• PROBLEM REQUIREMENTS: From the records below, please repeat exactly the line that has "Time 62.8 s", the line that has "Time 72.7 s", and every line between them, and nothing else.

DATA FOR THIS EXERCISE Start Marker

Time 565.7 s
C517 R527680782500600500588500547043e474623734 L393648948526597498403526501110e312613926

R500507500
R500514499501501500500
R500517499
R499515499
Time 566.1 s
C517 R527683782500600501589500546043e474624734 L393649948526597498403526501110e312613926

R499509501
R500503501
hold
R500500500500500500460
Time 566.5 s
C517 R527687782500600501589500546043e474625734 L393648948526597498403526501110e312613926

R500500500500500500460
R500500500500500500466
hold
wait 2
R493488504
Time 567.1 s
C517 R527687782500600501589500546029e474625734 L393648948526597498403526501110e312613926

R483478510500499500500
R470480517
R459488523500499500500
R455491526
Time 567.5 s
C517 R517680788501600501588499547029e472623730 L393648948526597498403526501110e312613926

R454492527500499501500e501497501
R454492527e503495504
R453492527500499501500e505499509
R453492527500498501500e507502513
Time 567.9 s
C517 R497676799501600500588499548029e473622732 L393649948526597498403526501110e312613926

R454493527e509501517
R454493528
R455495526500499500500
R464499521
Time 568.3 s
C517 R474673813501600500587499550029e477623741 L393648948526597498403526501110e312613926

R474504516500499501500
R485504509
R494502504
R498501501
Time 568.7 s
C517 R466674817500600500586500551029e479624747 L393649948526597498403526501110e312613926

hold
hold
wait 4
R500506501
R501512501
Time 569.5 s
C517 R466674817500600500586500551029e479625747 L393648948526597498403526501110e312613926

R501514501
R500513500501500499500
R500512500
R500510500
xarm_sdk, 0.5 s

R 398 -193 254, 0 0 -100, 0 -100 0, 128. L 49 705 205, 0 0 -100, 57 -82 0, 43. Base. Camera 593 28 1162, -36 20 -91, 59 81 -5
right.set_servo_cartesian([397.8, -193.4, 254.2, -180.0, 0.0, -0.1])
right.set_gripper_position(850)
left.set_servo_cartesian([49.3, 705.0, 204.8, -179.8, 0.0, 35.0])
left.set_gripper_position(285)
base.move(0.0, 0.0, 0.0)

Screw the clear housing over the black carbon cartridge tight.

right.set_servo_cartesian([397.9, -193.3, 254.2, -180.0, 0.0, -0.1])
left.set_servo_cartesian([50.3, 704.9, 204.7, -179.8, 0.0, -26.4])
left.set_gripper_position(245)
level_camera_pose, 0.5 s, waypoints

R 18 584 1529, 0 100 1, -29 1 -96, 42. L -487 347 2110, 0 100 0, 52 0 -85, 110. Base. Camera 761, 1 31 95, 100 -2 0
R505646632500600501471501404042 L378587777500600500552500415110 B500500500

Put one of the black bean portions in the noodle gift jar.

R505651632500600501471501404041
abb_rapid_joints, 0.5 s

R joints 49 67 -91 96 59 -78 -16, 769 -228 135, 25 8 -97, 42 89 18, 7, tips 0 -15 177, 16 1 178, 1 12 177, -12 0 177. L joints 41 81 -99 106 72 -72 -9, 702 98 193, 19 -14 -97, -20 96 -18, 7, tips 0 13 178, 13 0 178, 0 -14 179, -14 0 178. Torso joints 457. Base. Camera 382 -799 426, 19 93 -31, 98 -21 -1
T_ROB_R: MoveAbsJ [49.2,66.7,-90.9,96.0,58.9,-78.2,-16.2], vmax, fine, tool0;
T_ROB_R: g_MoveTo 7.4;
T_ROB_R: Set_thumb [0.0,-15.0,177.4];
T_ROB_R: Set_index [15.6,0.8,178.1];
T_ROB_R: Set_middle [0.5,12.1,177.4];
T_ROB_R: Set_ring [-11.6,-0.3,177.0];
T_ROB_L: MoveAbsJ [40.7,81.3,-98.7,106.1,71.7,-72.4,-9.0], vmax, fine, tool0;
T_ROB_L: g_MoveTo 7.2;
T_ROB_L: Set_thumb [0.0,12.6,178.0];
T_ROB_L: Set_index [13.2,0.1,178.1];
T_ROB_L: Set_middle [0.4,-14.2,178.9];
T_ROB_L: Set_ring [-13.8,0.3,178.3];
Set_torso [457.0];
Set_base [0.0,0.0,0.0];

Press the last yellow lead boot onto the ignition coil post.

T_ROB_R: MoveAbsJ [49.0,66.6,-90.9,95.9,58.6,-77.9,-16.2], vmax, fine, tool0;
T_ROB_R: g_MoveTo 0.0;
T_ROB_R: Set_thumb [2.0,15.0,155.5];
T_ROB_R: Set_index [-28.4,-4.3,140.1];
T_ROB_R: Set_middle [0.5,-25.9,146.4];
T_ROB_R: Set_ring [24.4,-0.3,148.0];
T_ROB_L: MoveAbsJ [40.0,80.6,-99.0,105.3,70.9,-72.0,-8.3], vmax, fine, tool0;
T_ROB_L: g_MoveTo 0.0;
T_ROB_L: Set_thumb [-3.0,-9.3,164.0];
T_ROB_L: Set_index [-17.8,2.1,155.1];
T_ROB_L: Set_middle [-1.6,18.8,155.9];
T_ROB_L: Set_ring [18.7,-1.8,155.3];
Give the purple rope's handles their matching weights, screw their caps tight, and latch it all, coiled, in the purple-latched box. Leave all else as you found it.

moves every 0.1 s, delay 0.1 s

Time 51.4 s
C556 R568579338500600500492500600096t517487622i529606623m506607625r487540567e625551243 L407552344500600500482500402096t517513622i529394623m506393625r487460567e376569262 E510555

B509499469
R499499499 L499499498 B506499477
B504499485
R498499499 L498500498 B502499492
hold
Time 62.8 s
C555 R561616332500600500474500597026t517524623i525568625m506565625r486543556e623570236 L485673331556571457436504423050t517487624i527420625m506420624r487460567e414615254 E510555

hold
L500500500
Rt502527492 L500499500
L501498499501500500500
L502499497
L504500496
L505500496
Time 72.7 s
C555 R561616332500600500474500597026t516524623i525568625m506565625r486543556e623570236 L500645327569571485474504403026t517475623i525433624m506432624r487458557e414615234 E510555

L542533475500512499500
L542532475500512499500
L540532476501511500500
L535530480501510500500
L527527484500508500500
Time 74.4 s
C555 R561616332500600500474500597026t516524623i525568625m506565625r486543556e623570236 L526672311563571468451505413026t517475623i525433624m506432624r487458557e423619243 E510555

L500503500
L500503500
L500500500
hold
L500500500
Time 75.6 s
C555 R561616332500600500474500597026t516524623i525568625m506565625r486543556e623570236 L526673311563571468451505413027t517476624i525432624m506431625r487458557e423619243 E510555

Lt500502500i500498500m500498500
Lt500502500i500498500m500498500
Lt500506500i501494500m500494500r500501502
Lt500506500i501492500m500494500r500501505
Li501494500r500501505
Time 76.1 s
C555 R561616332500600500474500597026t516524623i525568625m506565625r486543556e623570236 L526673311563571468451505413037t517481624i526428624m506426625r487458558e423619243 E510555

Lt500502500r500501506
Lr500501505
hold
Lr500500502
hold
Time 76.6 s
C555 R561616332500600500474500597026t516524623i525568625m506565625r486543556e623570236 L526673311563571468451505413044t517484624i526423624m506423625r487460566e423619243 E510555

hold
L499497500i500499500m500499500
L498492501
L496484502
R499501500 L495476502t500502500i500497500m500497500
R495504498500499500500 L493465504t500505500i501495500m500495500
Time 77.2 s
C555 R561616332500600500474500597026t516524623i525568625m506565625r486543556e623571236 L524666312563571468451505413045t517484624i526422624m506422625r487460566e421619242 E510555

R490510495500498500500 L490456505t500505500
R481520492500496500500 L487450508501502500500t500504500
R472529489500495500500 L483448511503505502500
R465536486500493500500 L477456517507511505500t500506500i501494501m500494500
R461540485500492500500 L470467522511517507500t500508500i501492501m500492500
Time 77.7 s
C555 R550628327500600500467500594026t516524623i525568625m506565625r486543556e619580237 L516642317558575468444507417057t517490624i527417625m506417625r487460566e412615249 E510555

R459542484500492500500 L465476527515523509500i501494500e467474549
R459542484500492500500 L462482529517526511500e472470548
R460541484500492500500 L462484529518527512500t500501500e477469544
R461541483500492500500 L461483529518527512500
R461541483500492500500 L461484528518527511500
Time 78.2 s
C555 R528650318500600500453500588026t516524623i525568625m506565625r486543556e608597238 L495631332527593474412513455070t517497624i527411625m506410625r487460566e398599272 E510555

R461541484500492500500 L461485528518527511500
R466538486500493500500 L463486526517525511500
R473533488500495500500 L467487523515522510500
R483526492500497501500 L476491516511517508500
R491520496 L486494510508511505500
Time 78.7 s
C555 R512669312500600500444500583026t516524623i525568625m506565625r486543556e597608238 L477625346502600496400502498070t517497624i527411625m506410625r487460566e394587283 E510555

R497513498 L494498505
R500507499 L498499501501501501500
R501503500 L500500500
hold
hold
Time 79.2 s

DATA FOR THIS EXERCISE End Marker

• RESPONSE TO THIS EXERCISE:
Time 62.8 s
C555 R561616332500600500474500597026t517524623i525568625m506565625r486543556e623570236 L485673331556571457436504423050t517487624i527420625m506420624r487460567e414615254 E510555

hold
L500500500
Rt502527492 L500499500
L501498499501500500500
L502499497
L504500496
L505500496
Time 72.7 s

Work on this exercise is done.